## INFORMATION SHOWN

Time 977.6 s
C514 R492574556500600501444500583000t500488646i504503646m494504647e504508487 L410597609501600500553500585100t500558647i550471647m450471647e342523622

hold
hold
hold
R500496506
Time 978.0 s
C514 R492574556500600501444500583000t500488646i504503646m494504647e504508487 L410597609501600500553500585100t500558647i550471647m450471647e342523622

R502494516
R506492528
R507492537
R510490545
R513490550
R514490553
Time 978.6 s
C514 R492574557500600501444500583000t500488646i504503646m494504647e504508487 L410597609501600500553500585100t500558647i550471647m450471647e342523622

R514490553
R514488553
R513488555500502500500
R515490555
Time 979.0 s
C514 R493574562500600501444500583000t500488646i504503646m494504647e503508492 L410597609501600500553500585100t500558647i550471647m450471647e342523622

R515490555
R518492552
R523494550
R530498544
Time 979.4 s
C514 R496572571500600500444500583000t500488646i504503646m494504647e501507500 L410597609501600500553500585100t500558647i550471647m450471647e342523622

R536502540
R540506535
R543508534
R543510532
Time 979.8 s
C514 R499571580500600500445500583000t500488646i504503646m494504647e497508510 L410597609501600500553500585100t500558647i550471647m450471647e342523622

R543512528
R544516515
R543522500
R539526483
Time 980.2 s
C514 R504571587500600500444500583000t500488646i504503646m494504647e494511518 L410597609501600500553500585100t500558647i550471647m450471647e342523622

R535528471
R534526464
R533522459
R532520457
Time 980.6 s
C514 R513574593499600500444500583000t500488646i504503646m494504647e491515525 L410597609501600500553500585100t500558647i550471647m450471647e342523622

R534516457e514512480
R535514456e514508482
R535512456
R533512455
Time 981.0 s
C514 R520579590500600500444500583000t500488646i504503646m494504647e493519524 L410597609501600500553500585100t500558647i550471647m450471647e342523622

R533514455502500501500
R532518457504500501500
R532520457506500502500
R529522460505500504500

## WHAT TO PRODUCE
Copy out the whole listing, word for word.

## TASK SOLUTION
Time 977.6 s
C514 R492574556500600501444500583000t500488646i504503646m494504647e504508487 L410597609501600500553500585100t500558647i550471647m450471647e342523622

hold
hold
hold
R500496506
Time 978.0 s
C514 R492574556500600501444500583000t500488646i504503646m494504647e504508487 L410597609501600500553500585100t500558647i550471647m450471647e342523622

R502494516
R506492528
R507492537
R510490545
R513490550
R514490553
Time 978.6 s
C514 R492574557500600501444500583000t500488646i504503646m494504647e504508487 L410597609501600500553500585100t500558647i550471647m450471647e342523622

R514490553
R514488553
R513488555500502500500
R515490555
Time 979.0 s
C514 R493574562500600501444500583000t500488646i504503646m494504647e503508492 L410597609501600500553500585100t500558647i550471647m450471647e342523622

R515490555
R518492552
R523494550
R530498544
Time 979.4 s
C514 R496572571500600500444500583000t500488646i504503646m494504647e501507500 L410597609501600500553500585100t500558647i550471647m450471647e342523622

R536502540
R540506535
R543508534
R543510532
Time 979.8 s
C514 R499571580500600500445500583000t500488646i504503646m494504647e497508510 L410597609501600500553500585100t500558647i550471647m450471647e342523622

R543512528
R544516515
R543522500
R539526483
Time 980.2 s
C514 R504571587500600500444500583000t500488646i504503646m494504647e494511518 L410597609501600500553500585100t500558647i550471647m450471647e342523622

R535528471
R534526464
R533522459
R532520457
Time 980.6 s
C514 R513574593499600500444500583000t500488646i504503646m494504647e491515525 L410597609501600500553500585100t500558647i550471647m450471647e342523622

R534516457e514512480
R535514456e514508482
R535512456
R533512455
Time 981.0 s
C514 R520579590500600500444500583000t500488646i504503646m494504647e493519524 L410597609501600500553500585100t500558647i550471647m450471647e342523622

R533514455502500501500
R532518457504500501500
R532520457506500502500
R529522460505500504500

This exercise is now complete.